Key Highlights
- Polish lawmakers approve digital asset legislation aligned with EU MiCA standards.
- Government-backed cryptocurrency bill advances despite ongoing Zondacrypto investigation.
- Exchange scandal intensifies calls for stricter oversight of Poland’s crypto sector.
- Legislative milestone reached as European Union’s July compliance deadline approaches.
- Presidential veto remains possible threat to Poland’s cryptocurrency regulatory framework.
Polish legislators took a significant step toward comprehensive cryptocurrency oversight Friday by passing a government-sponsored digital asset regulation bill. This legislative action positions Poland to meet the European Union’s upcoming MiCA compliance requirements by July while responding to mounting concerns following a domestic exchange crisis.
Parliamentary Approval Marks Regulatory Milestone
The lower chamber of Poland’s parliament endorsed the legislation following extended debates about digital asset oversight responsibilities. This framework brings Polish regulations into harmony with the European Union’s Markets in Crypto-Assets Regulation. The legislation must now navigate additional stages, with presidential endorsement far from guaranteed.
Under the approved framework, Poland’s Financial Supervision Authority gains expanded jurisdiction over the crypto market. The regulatory body receives authority to halt token offerings, freeze accounts, and impose sanctions on companies that hinder regulatory examinations.

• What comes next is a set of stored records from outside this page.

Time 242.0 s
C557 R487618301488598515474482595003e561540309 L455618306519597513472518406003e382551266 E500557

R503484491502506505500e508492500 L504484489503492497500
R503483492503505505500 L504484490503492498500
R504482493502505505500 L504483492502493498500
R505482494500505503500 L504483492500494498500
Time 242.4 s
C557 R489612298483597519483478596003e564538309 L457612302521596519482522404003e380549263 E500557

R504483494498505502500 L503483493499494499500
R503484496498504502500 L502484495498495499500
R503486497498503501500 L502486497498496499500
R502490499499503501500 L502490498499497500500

According to the government’s proposal, financial penalties could reach as high as 25 million zlotys.
Warsaw confronts urgent pressure to implement MiCA-compliant regulations before the summer deadline. Failure to establish a national regulatory structure could result in Polish cryptocurrency businesses losing their operational licenses. This potential outcome has elevated the bill’s importance for both market participants and policymakers.
Exchange Collapse Intensifies Regulatory Urgency
The parliamentary vote occurred against the backdrop of an ongoing criminal investigation into Zondacrypto, previously Poland’s dominant digital asset trading platform. Thousands of customers continue to face blocked access to their holdings on the exchange. Government officials calculate total customer losses exceeding 350 million zlotys.

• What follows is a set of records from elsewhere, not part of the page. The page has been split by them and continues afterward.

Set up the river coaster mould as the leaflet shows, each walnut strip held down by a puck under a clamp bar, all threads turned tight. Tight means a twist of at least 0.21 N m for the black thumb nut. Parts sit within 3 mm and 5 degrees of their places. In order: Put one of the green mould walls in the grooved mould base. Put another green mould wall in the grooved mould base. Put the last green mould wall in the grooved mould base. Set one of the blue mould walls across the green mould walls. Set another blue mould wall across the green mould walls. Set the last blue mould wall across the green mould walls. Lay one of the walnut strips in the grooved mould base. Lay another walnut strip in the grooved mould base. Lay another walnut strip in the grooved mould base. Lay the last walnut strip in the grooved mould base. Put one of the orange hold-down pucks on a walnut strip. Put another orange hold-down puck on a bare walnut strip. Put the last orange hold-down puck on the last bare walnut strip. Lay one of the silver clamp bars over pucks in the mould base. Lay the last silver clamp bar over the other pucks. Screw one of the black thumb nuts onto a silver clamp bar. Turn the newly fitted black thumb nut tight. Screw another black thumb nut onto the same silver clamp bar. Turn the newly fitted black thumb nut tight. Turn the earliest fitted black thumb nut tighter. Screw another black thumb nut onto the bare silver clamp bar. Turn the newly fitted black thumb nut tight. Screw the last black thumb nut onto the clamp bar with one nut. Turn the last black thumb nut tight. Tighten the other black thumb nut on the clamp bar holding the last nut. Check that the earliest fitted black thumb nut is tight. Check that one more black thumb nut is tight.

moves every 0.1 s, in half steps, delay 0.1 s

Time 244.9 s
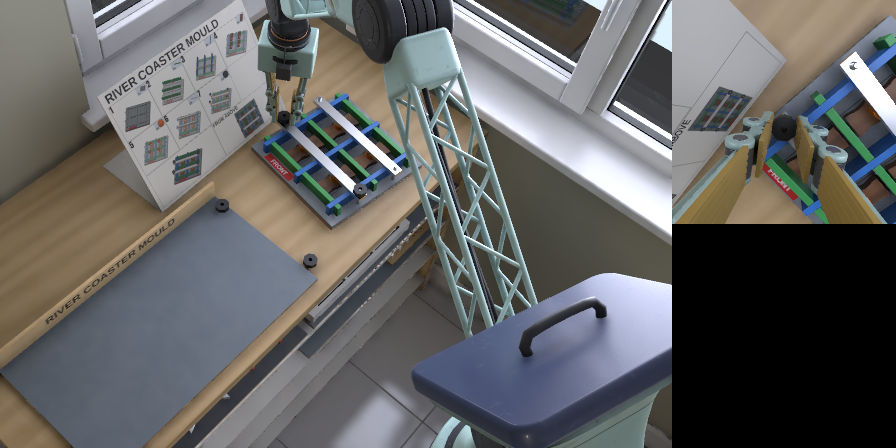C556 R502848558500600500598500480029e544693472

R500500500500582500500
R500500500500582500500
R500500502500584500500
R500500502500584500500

The situation has amplified public anxiety regarding insufficient regulatory safeguards and exchange accountability. Criminal prosecutors launched the fraud investigation following a surge in user complaints. Law enforcement agencies now conduct comprehensive reviews of the platform’s historical business practices.
Prime Minister Donald Tusk has publicly connected the trading platform to suspected Russian criminal networks. He has referenced intelligence agency assessments concerning the exchange’s financial backing origins. The exchange’s management has rejected these accusations while facing escalating political scrutiny.

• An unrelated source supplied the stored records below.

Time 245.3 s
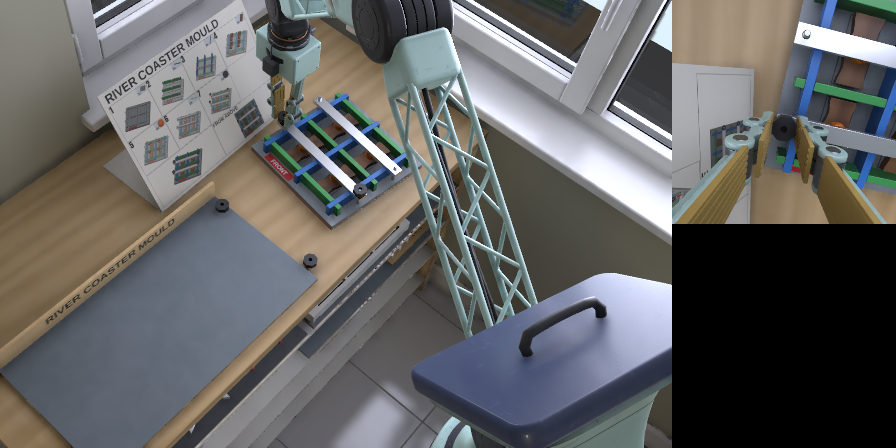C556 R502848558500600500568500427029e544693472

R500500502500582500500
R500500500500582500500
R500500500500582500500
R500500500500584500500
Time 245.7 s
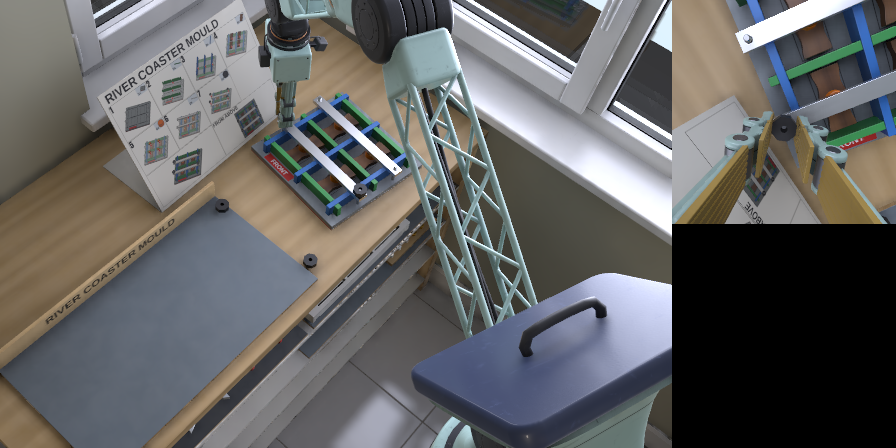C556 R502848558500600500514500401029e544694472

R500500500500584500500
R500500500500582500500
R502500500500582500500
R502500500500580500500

Executive Branch May Derail Legislative Progress
President Karol Nawrocki previously rejected prior cryptocurrency legislation from Tusk’s administration. His rationale centered on concerns that excessive penalties would drive digital asset companies away from Polish jurisdiction. His counter-proposal maintained comparable regulatory standards while lowering maximum fine amounts.
Certain lawmakers have advocated for more aggressive measures, including complete prohibition of cryptocurrency operations. This alternative emerged from members of the Law and Justice party. The Sejm will address that proposal following resolution of the primary regulatory measures.
Poland now navigates a challenging balance between European Union obligations and internal political tensions. Advocates argue the legislation provides necessary clarity following the Zondacrypto breakdown. Another executive veto, however, could postpone regulatory implementation and intensify market uncertainty throughout the industry.